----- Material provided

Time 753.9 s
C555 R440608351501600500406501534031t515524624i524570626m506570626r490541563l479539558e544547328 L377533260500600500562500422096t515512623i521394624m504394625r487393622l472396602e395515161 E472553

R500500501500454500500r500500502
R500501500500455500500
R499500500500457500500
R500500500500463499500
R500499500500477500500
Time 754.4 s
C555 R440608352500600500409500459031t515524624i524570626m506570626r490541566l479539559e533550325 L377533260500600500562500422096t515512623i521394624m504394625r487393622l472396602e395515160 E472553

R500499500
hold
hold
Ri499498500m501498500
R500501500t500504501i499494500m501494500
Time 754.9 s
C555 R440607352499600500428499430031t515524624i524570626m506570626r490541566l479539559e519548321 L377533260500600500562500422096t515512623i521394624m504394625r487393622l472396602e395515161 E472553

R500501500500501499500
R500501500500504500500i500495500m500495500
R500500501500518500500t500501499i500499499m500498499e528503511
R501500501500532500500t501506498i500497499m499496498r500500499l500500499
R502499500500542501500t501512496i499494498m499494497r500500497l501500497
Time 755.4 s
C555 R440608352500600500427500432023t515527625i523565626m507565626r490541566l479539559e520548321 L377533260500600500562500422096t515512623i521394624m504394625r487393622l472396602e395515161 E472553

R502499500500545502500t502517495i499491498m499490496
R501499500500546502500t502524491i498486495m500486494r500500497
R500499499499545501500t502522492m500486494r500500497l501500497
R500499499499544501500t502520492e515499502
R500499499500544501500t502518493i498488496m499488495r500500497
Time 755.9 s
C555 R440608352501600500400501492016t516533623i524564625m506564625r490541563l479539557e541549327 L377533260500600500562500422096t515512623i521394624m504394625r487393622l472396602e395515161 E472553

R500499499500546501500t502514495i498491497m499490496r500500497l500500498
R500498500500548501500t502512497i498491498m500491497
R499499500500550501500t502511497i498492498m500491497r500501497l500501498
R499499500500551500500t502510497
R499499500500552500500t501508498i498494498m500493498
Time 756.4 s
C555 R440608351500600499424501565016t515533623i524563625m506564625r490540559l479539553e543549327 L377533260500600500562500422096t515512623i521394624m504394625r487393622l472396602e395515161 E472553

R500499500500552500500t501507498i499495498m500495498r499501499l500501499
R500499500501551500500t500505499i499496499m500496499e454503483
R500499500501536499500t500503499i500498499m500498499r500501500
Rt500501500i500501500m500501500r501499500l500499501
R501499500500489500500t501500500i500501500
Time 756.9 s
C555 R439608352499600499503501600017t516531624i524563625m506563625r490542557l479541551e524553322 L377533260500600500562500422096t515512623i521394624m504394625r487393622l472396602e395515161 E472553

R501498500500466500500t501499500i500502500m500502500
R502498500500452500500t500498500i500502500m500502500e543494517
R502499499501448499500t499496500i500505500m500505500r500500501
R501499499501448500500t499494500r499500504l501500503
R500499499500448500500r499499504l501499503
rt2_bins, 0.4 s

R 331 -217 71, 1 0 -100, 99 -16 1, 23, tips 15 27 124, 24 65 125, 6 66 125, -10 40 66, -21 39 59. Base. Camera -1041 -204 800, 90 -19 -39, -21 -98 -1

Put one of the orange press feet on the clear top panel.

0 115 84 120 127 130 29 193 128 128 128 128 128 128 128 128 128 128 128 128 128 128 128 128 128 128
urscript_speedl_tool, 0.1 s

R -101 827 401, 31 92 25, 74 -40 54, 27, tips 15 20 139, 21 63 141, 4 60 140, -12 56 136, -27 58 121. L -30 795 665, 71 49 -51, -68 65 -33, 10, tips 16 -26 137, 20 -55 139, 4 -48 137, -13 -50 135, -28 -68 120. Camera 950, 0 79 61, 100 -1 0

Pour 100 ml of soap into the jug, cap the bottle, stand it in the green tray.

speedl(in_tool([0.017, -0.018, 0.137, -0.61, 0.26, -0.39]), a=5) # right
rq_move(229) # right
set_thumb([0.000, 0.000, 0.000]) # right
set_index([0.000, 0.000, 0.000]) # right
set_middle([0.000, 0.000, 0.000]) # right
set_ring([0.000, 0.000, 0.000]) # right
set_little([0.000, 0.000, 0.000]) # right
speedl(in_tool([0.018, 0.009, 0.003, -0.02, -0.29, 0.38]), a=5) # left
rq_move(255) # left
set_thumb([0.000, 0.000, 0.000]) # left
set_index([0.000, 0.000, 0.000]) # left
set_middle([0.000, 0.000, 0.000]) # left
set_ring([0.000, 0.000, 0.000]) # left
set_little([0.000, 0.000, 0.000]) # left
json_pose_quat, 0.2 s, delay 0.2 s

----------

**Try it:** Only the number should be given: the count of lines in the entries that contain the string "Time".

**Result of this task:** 7